A Manuel José de Jesus le quedan dos partidos al frente del Al Ahly, en los próximos siete días, antes de poner fin a una etapa en el club cairota que pasará a la historia. Aunque el entrenador portugués, de 63 años, deja atrás la presión de la liga egipcia, eso no significa que vaya a tener una vida más relajada. En realidad, ocupará un banquillo igualmente exigente, el de la selección anfitriona de la Copa Africana de Naciones, Angola.

Es el final de una época en el norte de África, y el comienzo, esperan fervientemente los angoleños, de otra nueva en el sur para José. Las Palancas Negras, ya sin opciones de acceder a la Copa Mundial de la FIFA 2010, aguardan que la pericia de José beneficie a un conjunto que está atravesando un momento difícil, y cuyos resultados muy poco tienen que ver con el desempeño que le permitió clasificarse contra todo pronóstico para la cita mundialista de 2006.

En un principio el contrato de José con el Al Ahly expiraba el año que viene, pero su marcha se ha adelantado una temporada a raíz de la inesperada eliminación del equipo de la Liga de Campeones de la CAF. Fue un revés poco común en la trayectoria imperiosa del taciturno portugués, cuya apariencia hosca oculta un corazón de oro, y que se ha labrado una reputación casi faraónica en la capital egipcia.

Un éxito sin precedentes
José ha disfrutado de dos ciclos en el club caracterizados por un constante dominio a escala nacional y continental, conquistando casi todos los títulos a su alcance. Sus logros son extraordinarios, e incluyen cuatro Ligas de Campeones de la CAF, cuatro Supercopas de la CAF, cuatro campeonatos egipcios, dos Copas de Egipto y cuatro Supercopas de Egipto.

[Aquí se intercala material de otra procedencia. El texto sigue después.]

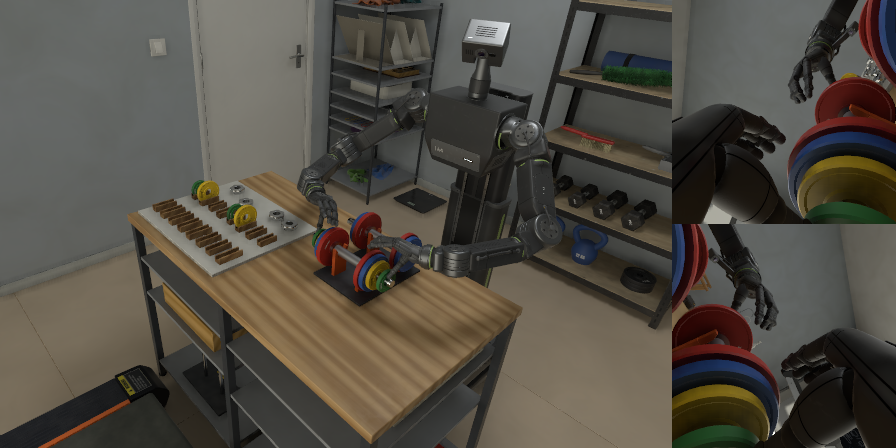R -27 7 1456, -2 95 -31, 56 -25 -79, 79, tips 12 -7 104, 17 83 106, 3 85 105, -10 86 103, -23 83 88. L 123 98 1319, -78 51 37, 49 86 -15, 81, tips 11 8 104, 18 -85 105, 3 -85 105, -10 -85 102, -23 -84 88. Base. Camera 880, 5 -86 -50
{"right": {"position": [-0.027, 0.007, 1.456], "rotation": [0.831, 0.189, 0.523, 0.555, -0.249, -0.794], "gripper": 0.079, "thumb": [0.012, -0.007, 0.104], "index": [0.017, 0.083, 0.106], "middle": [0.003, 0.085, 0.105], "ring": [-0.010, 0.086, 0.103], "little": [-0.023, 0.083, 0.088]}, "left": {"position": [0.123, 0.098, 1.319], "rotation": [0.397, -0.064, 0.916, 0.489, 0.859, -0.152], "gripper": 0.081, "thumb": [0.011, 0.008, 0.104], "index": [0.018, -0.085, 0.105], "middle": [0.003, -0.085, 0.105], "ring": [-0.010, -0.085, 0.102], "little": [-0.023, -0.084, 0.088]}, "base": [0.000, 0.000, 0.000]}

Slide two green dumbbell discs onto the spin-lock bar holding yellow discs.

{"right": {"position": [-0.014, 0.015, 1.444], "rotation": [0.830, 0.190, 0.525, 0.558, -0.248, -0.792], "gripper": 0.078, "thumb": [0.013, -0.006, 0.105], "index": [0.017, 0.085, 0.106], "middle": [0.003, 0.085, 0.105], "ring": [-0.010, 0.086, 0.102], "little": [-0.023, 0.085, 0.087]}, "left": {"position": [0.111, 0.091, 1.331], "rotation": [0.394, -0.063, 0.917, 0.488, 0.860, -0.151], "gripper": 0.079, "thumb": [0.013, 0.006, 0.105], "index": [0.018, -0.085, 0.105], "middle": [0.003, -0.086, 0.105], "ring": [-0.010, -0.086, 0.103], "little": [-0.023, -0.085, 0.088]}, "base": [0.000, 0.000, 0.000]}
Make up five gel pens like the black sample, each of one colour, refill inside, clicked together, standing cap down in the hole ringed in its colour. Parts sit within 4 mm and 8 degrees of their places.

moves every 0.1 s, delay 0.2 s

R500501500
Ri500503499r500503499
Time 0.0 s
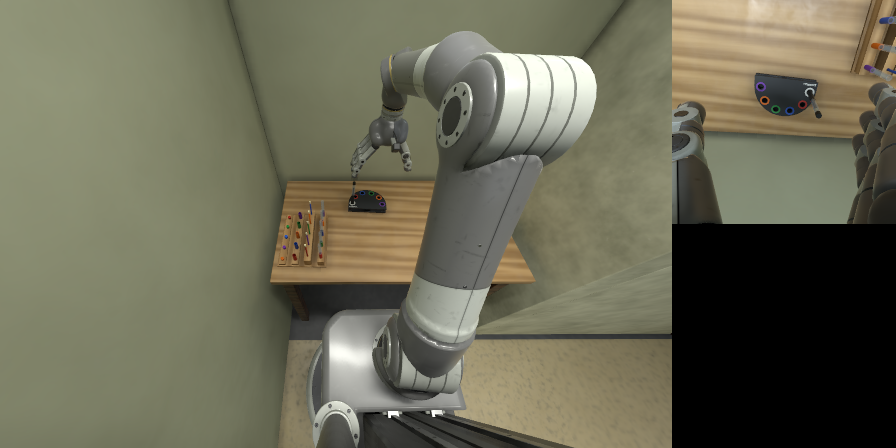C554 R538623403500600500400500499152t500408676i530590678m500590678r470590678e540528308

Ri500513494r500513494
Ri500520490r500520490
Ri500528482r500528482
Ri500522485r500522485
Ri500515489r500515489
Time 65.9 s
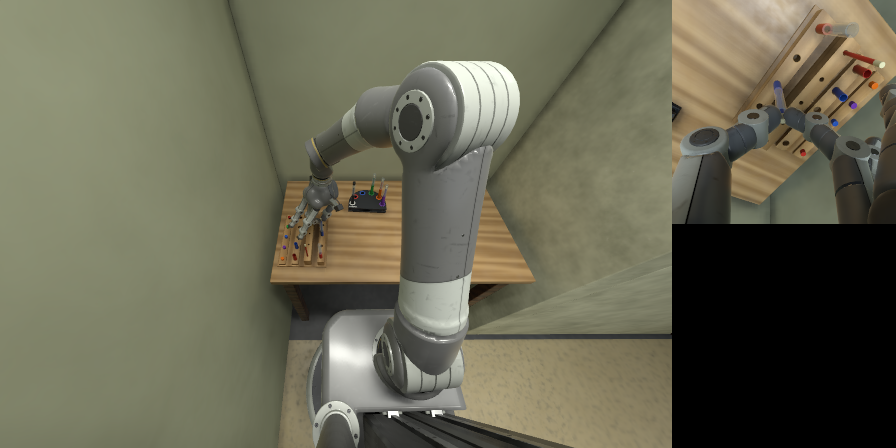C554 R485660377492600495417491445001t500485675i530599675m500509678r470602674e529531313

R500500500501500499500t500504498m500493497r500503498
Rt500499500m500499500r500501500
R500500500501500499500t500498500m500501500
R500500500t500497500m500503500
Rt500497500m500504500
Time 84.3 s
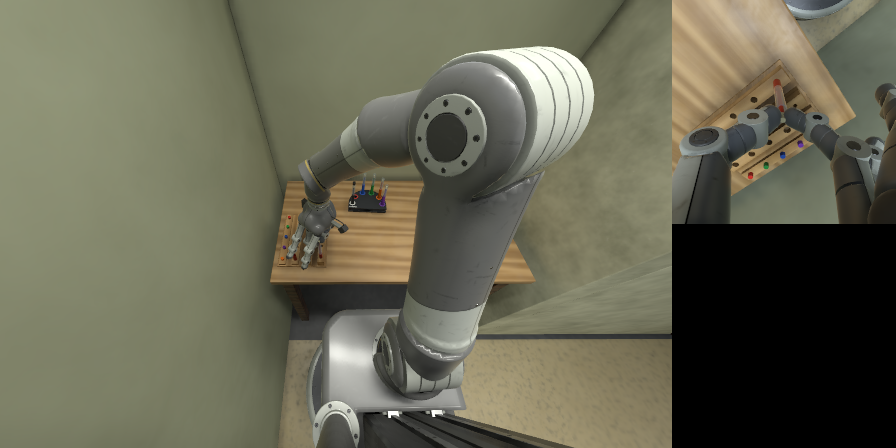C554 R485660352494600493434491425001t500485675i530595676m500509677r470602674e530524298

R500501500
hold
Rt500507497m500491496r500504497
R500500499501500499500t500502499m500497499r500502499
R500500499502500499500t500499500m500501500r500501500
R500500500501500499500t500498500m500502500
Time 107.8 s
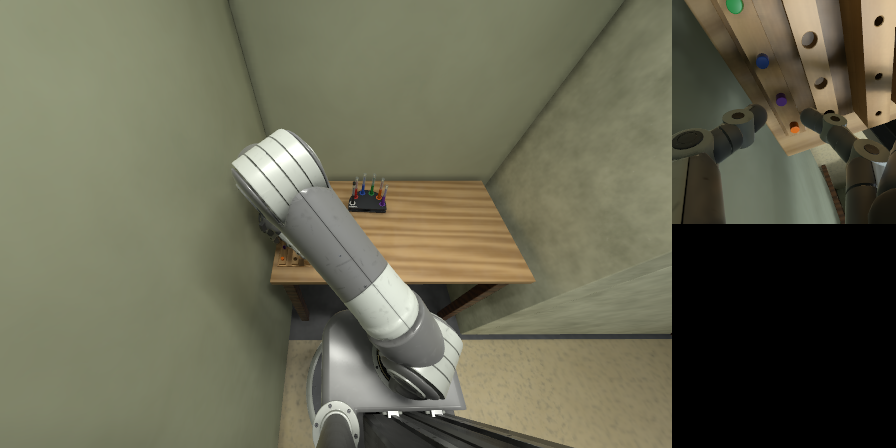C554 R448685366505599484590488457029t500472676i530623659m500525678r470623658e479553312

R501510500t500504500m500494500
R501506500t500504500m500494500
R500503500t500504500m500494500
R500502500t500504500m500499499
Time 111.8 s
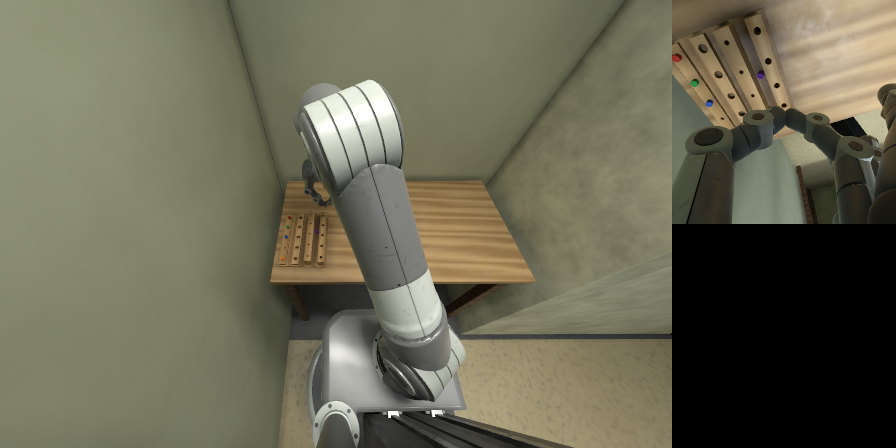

Y aspira a añadir un trofeo más a su palmarés este domingo: una quinta liga consecutiva. El Al Ahly acabó primero de la tabla a la conclusión de la temporada en Egipto, aunque empatado a puntos con el Ismaili. Como las normas del país no permiten que el campeonato se decida por diferencia de goles, ambos disputarán un duelo por el título en El Cairo.

Bajo la dirección de José, el Al Ahly ha establecido en la liga egipcia un registro que probablemente nadie consiga igualar. En su segundo periodo en el banquillo, pasó las dos primeras campañas sin perder ni un solo encuentro. En 2004/05, el Al Ahly se impuso en 24 contiendas y empató las otras dos, terminando a una asombrosa distancia de 31 puntos del segundo clasificado, el ENPPI.

Al año siguiente ganó un choque menos y empató uno más, aventajando no obstante en 14 puntos al subcampeón, el Zamalek. En las tres temporadas transcurridas desde entonces, con la liga ampliada a otros dos equipos, el Al Ahly únicamente ha perdido ocho veces en 90 citas. José posee un increíble récord de 109 victorias y ocho derrotas en 142 partidos de liga.

Una nueva etapa
Irónicamente, José dirá adiós al equipo en Angola. El próximo fin de semana (30-31 de mayo) llevará a sus hombres a Luanda para afrontar el encuentro de vuelta de la cuarta ronda de la Copa Confederación de la CAF. Los egipcios acuden con una sólida ventaja de 3-0 establecida en la ida, y son claros favoritos para acceder a la fase de liguilla. El Al Ahly cayó a la Copa Confederación tras ser eliminado sorpresivamente de la Liga de Campeones por el Kano Pillars nigeriano.

Esa derrota, unida a otra igualmente inesperada en casa, en la final de la Liga de Campeones 2007 frente al Étoile du Sahel, han sido las únicas máculas en el historial de José, cuya despedida de El Cairo estará marcada por la cordialidad y una genuina muestra de cariño. El Al Ahly confía en prolongar su hegemonía, aunque muchos se hallan convencidos de estar asistiendo al final de una época dorada.